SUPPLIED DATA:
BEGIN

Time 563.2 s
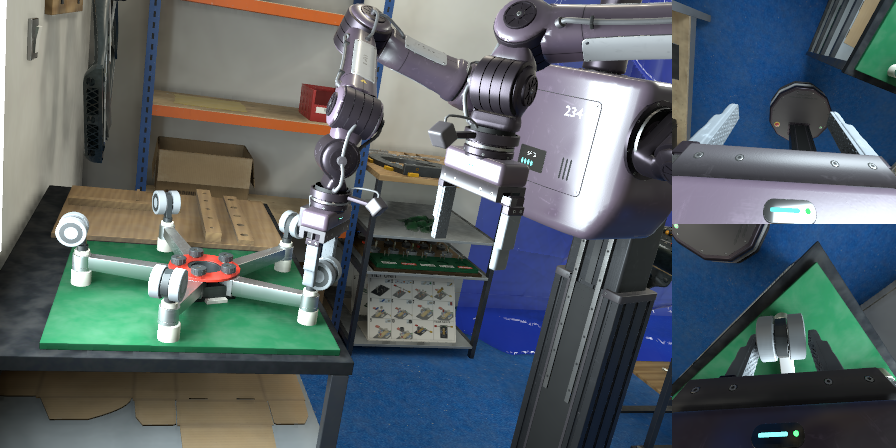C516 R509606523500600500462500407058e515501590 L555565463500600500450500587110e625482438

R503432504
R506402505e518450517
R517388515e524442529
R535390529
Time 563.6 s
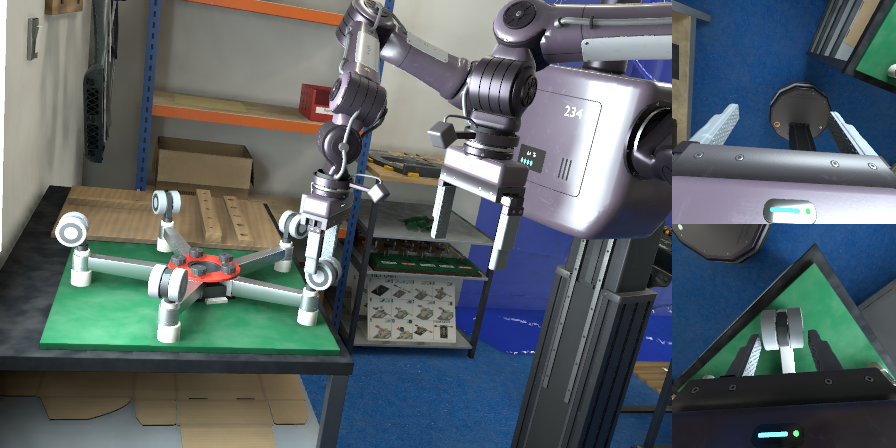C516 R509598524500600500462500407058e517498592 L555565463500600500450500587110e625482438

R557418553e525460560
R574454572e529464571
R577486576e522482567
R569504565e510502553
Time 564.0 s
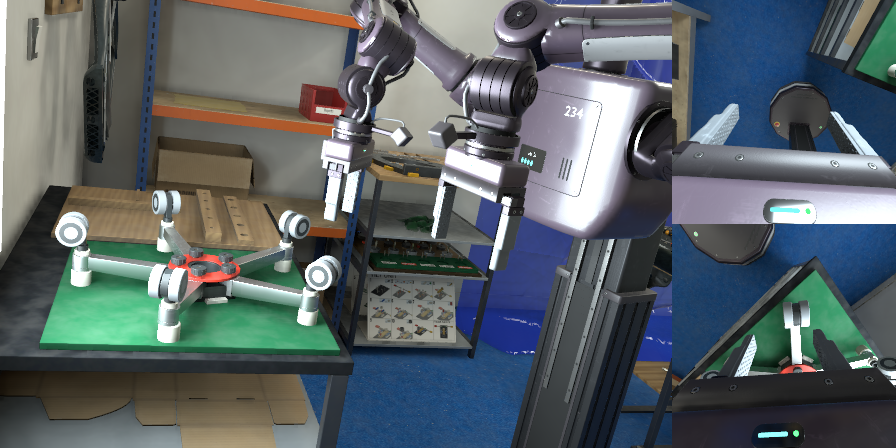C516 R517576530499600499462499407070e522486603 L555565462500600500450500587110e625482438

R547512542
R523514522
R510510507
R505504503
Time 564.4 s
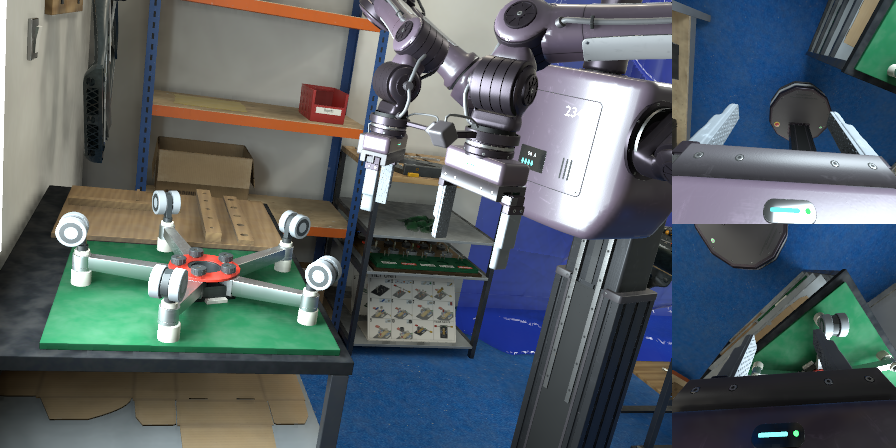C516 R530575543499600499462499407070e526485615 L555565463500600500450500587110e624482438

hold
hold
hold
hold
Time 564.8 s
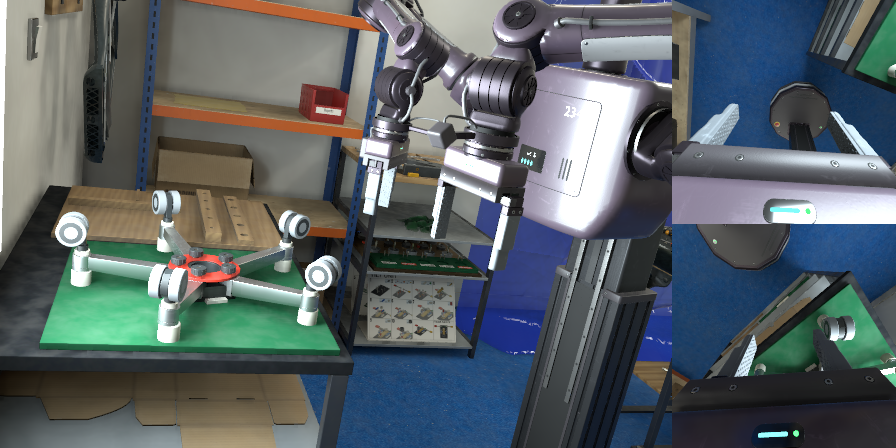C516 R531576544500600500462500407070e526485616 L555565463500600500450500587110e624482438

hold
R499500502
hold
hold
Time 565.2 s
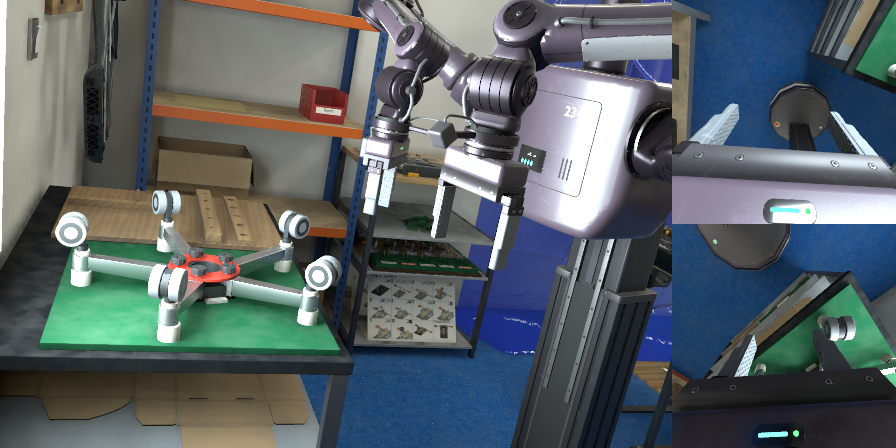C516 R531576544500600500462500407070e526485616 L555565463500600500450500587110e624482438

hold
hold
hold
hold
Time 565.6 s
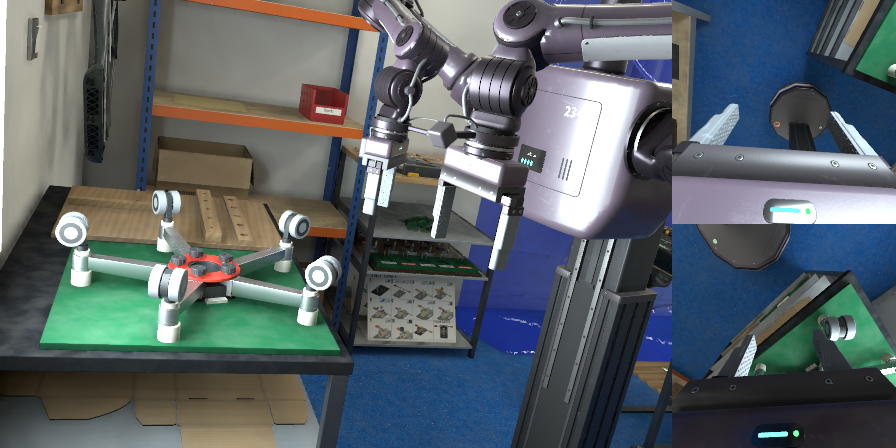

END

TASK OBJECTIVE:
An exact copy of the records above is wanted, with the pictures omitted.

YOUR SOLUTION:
Time 563.2 s
C516 R509606523500600500462500407058e515501590 L555565463500600500450500587110e625482438

R503432504
R506402505e518450517
R517388515e524442529
R535390529
Time 563.6 s
C516 R509598524500600500462500407058e517498592 L555565463500600500450500587110e625482438

R557418553e525460560
R574454572e529464571
R577486576e522482567
R569504565e510502553
Time 564.0 s
C516 R517576530499600499462499407070e522486603 L555565462500600500450500587110e625482438

R547512542
R523514522
R510510507
R505504503
Time 564.4 s
C516 R530575543499600499462499407070e526485615 L555565463500600500450500587110e624482438

hold
hold
hold
hold
Time 564.8 s
C516 R531576544500600500462500407070e526485616 L555565463500600500450500587110e624482438

hold
R499500502
hold
hold
Time 565.2 s
C516 R531576544500600500462500407070e526485616 L555565463500600500450500587110e624482438

hold
hold
hold
hold
Time 565.6 s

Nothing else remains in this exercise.